5 Lies, Distortions, and Absurdities, Wall Street Journal, Nov.25 & 26th, 2016
- The advent of fracking and new drilling techniques—the ability to tap untold reserves of oil and gas—represents a global paradigm shift that can reset America’s economy and foreign dealings. President Obama’s willful decision to ignore this was as if Bill Clinton had opted the country out of the internet revolution. (Kimberley Strassel, “Trump’s Environmental Reset”.) This analogy is wrong on so many levels:
in terms of environmental and energy policy: environment-damaging fracking is completely different than the energy-efficient internet; you can’t build an entire foreign policy and economy around extraction industries; oil and gas reserves are a finite resource; even with energy from fracking, the US does not set energy prices and so is still enmeshed in the foreign oil markets; the US lacks the refining capacity to replace foreign oil imports with fracked oil and gas;in terms of overall impacts on human capital and possibility: the internet revolution is a change in fundamental social relations, in how we access and process information and form knowledge, in how we make political decisions, shop, hire people, plan our travel, and generally make our lives easier and more connected. Fracking and drilling represent the old world of competition, pollution, waste, sprawl, and economic nationalism. The internet is about a lot more than making money, consumption, or energy self-sufficiency.
- The Dept. of Education is a “wholly-owned subsidiary of the teachers unions and cultural left.” (editorial, “Betsey DeVos’s School Mission). Vouchers are the only way to save failing schools.
- The consequences of checks and balances are unbridled executive growth into every cranny of commerce and society, and a bystander Congress. We have lapsed into autopilot government, rife with corruption and seemingly immune to incremental electoral correction. (“A Trump-Ryan Constitutional Revival,” by Christopher DeMuth). Blaming the dysfunctional government on “unbridled executive growth” overlooks or elides that, from the outset of the Obama administration, the GOP was not a “bystander” but an implacable obstacle to any change or any proposed Obama legislation. (For example, see comprehensive immigration reform, the 2011 Obama-Boehner debt reduction deal, more robust infrastructure spending, the nomination of Merrick Garland, etc.)

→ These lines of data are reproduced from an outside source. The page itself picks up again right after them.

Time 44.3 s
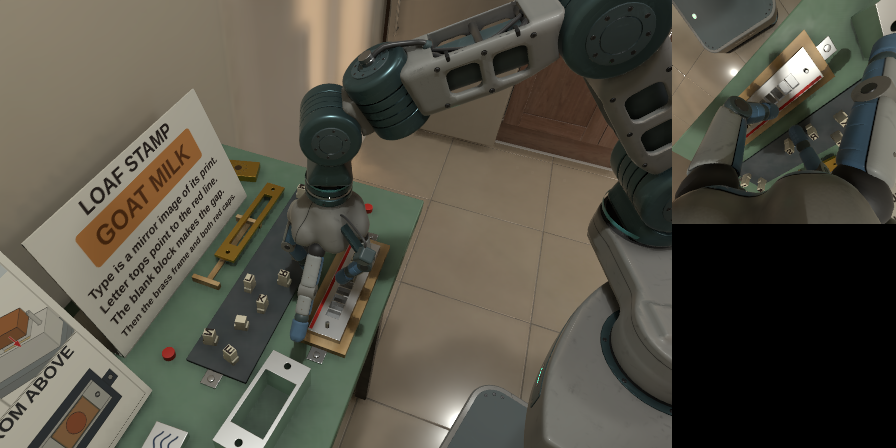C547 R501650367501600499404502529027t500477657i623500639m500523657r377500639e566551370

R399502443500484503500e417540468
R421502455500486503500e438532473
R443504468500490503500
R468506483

- An obsession with ethnic composition weakens America. (letter to the editor). This a a startling claim because until the advent of the Tea Party, America’s ethnic diversity and welcoming embrace of immigrants was considered one of our greatest strengths.

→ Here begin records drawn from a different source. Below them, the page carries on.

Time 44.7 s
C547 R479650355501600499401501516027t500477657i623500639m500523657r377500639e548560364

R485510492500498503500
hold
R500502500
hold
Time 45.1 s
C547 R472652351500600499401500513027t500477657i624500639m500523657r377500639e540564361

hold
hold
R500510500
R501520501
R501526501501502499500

- Climate change is that it is part of a natural cycle, irrespective of human activity. Normal tidal variation explains current conditions–and the hard-core climate change theory is nothing more than the biggest fake news story ever. (“Shoreline Gentry Are Fake Climate Change Victims,” by Holman Jenkins.
4 Lies, Distortions, and Absurd Reversals in the Wall Street Journal, Nov.23, 2016
- The best way to insure that President Trump doesn’t profit from government policies is not a blind trust or divestment, but to do nothing because the public and press will serve as watchdogs, barking at any conflicts of interest. No regulation at all is the best guarantee of regulation (op-ed: “Living With Trump’s Conflicts,” by Holman Jenkins).
- Central bank interest rate manipulations have been solely aimed at preserving self-defeating tax, regulatory, and welfare policy orthodoxies. In the Trump era, economics will no longer be politicized. (Jenkins)
- Obama paid terrorist-supporting Iranian mullahs billions of dollars. (letter to the editor). In fact, the money consisted of frozen assets already belonged to the Iranians, and the US has no interest in financing terrorism.
- Racial (racist) and identity politics are the Dems’ only organizing principle (op-ed, “Democrats Are Obsessed With Race. Trump Isn’t,” by Jason Riley).